Both of these points are pretty much fact to everyone who knew her, though the latter was obviously more evident to the casual observer; even the receptionist at the dental office we both went to has raved to me in her thick French accent about how well my grandmother dressed. But still, I didn’t realize just how closely I’d be examining that signature style myself in the wake of her death.

When my family gathered to clean out her apartment a few blocks north of the Bloomingdale’s flagship in Manhattan, I was tasked with the bedroom closet. I didn’t know where to begin. My whole life, I had built up my grandmother as the quintessential Fancy New York Woman — “fancy” was always the word I associated with her. Part of me was electrified to get an up-close look at the items that contributed to that; but mostly I was crushed about why I was getting this intimate view.

So I started with a good cry. It cleared my mind for what I was about to discover.

I wasn’t going treasure hunting here. Despite the literally dozens of messages from the Bloomingdale’s billing department that we listened to on her answering machine, Penny Gurfein wasn’t a big spender when it came to clothes. Her style didn’t come from a closet full of designer labels. This I already knew. So then where did her aura of fanciness come from, really?

In lieu of asking the woman herself, I turned to her hangers. And surprisingly, what hung off of them isn’t all that different from what hangs off of mine. Grandmother had mastered the minimalistic color palette before any blogger did. I was looking at a closet full of plain black cashmere sweaters from Joe Fresh, simple beige cardigans from Ann Taylor, and crisp black trousers that probably came from Zara. (Her army of white blouses, the piece of clothing I most closely tie to her, hung in a separate closet.) I even found the exact same H&M open-wrap sweater that I have in my own closet that I probably picked up back in college. I wondered when she bought hers. I haven’t been able to put mine on since.

Everything was in pristine condition, and everything was exactly Grandmother-size, which is a little bit smaller than Laura-size, so I didn’t take any clothing to remember her by. I did take a couple of purses, including a black Pierre Cardin crossbody bag with a gold chain; she left a dollar and a Q-tip in its front pocket, and I intend to leave both of those items there forever.

But not much else in her wardrobe was fancy. The non-fanciness extended to her vanity, too, where I found a half-empty bottle of Dolce & Gabbana Light Blue, a fragrance you can buy at Duane Reade.

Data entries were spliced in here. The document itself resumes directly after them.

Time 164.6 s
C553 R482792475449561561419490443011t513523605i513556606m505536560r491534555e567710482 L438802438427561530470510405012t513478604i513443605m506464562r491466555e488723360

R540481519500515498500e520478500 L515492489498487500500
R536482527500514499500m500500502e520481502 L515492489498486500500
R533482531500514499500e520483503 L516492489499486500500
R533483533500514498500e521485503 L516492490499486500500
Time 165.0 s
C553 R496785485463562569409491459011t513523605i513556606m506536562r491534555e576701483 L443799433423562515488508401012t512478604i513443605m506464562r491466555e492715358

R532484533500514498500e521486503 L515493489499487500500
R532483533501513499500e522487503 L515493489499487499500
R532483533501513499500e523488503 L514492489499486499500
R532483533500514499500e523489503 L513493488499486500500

I too have clothes from fast-fashion labels and fragrances from the drugstore, and I’m nowhere near as fancy as her. Her fanciness came from within (and maybe a little from the Mario Badescu skin care regimen she stuck to so closely) and not from her closet. More than two months out from her passing, I still haven’t figured out how to be fancy like her.

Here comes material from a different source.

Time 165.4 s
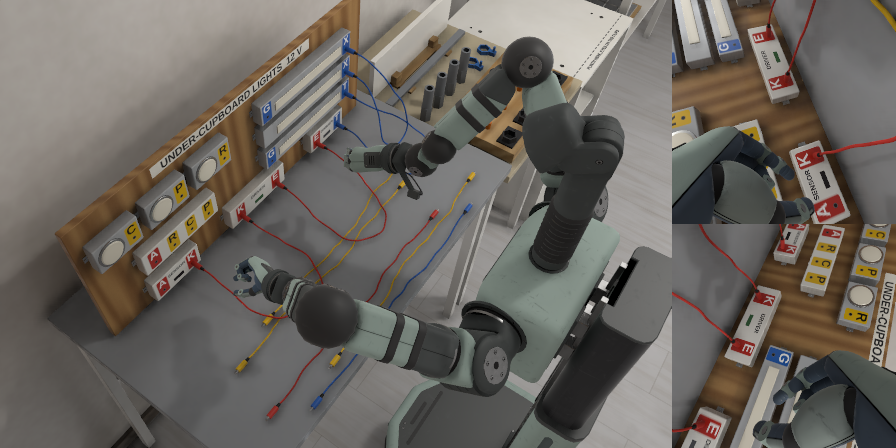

But a couple of weeks ago, my aunt Lois surfaced a video from 1950, when Grandmother would’ve been around my age. I’ve yet to see it, but it depicts her and my grandfather laughing and dancing, and Lois swears that I look exactly like her. I can’t wait to confirm this for myself, because maybe that means she’s not fully gone — and maybe I do have a little bit of her fanciness in me after all.